За столом кроме Алонсо, Альдонсы и Санчо Пансы сидели фигуранты, и оба невеселые: Карраско казался озабоченным, Авельянеда — тот вообще надулся, как туча.
Стоило устраивать перед самым отъездом этот фарс?
Что сказал бы отец?
Но теперь уже поздно. Теперь ничего не остановить.
Он должен узнать правду.
— Вы угощайтесь, господа, — приговаривала, носясь вокруг стола, Фелиса. — Кушайте, прошу вас, уважьте…
— Да уж тут такие сидят, — отозвался Санчо, — которые хорошо едят… За ухо небось не понесем, а прямо в рот!
В одиночестве рассмеялся Карраско. Бледно улыбнулась Альдонса.
— Господа, а вот эта олья — по рецепту добрейшего Панса… Ешьте, ешьте! Подкрепляйтесь, сеньор Алонсо, с завтрашнего дня неизвестно еще, где и чем поживиться придется…
— А ты не волнуйся за него, — обернулся Санчо. — Со мной он кору глодать не будет: я в горсти умею олью готовить! А также щипанку, крученики, завиванцы, кендюхи, бабки, варенуху, мокруху, спотыкач с имбирем и контабас в придачу…
Гости одобрительно переглянулись. Санчо по-хозяйски кивнул Фелисе:
— А теперь, девка, неси фирменное блюдо.
И Фелиса вынесла круглый поднос, накрытый платком, и поставила перед Санчо.
— Это еще что такое? — нервно спросил Карраско. Авельянеда только мрачно зыркнул.
— А здесь, господа, у нас подлость с приправой, весело сообщил Санчо и сдернул платок.
Перехваченная резинкой пачка денег. Сложенный вчетверо, аккуратно разглаженный лист бумаги.
Санчо впился в их лица.
Оба занервничали. Оба сделали вид, что ничего не понимают. Кто все-таки? Карраско или Авельянеда?
Неловкое молчание затягивалось. Санчо чувствовал, как гуляет над полом холодный сквозняк, заставляя ежиться, поджимать пальцы ног в башмаках.
— Как это понимать, любезный Панса? — осведомился Авельянеда.
— А никак, — Санчо безмятежно улыбнулся. — Это мне по случаю деньгами пособили, чтобы я провернул одно дельце. Но не выгорело дельце, сорвалось. Как честный человек, думаю денежки сегодня вернуть.
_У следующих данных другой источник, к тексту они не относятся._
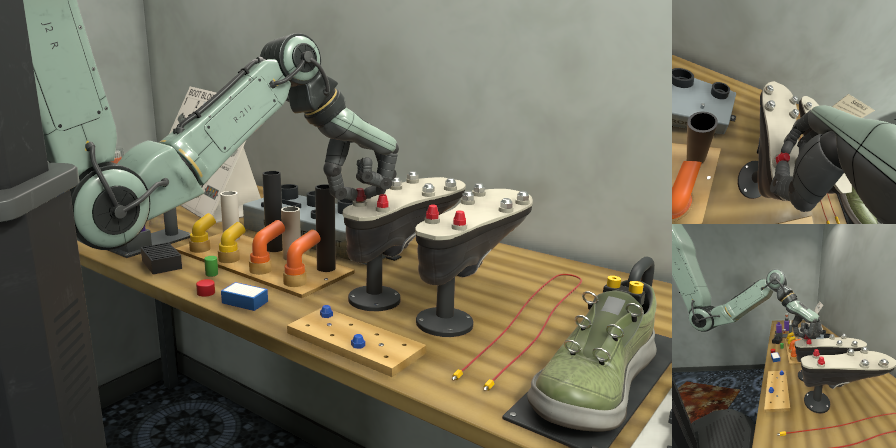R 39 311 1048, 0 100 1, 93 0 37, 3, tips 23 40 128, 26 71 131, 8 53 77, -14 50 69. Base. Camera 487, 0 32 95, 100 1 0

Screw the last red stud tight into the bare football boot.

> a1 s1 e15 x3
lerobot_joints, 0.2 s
Из-под воротника Авельянеды выползла предательская краснота, поползла вверх по толстой шее, к щекам, ко лбу. Санчо смотрел, не отводя взгляда. Тогда Авельянеда демонстративно пожал плечами и склонился к тарелке. Некоторое время над столом висела напряженная тишина.
В этой тишине Алонсо поднялся снова.
— Господа! Завтра я отправляюсь в путь, который, каждый по мере своей возможности, прошли многие поколения моих предков… Путь, проложенный для нас Рыцарем Печального Образа, человеком, который незримо присутствует за этим столом…
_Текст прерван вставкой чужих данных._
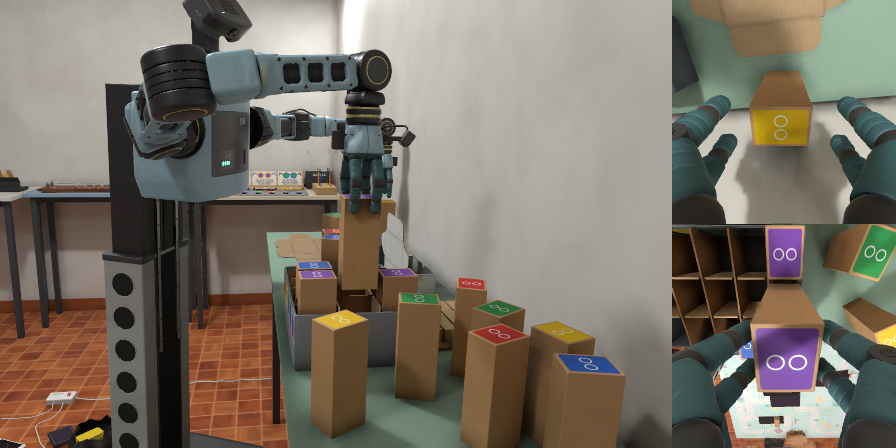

Тогда их взгляды невольно обратились к портрету Дон Кихота. Тому, что до времени прятался под гобеленом; тому портрету, где Рыцарь Печального Образа счастливо смеялся.
— Господа… Сегодня я счастлив. Ни происки… людей, способных на подлость… ни даже… безумие не смогли меня остановить. Слышите? Завтра я выступаю.
Авельянеда засопел и криво улыбнулся. Санчо по-прежнему не сводил с него глаз.
Алонсо вышел из-за стола. Остановился перед возвышением, где, согласно традиции, были разложены его латы, шлем и копье.
— Да, я надену эти доспехи. Я не вижу в этом ничего смешного; я не вижу ничего смешного в том, что хоть один человек среди всего этого прекрасного и несправедливого мира пустится в дорогу не ради собственной выгоды, а ради тех, кому, кроме Дон Кихота, никто не поможет.
— Сеньор Алонсо, — не выдержал Авельянеда. — Сегодня мы видим вас, быть может, последний раз. Не поговорить ли нам о чем-нибудь приятном? О погоде? О политике? О приключениях Амадиса Галльского, наконец?
— Сеньор Авельянеда, — с улыбкой заметил Санчо. — Слыхали пословицу? Гость хозяину не указ, гость как невольник, где посадят, там сидит. И с чего это вы взяли, что видите сеньора Алонсо в последний раз? Ой, не дождетесь, сеньор Авельянеда!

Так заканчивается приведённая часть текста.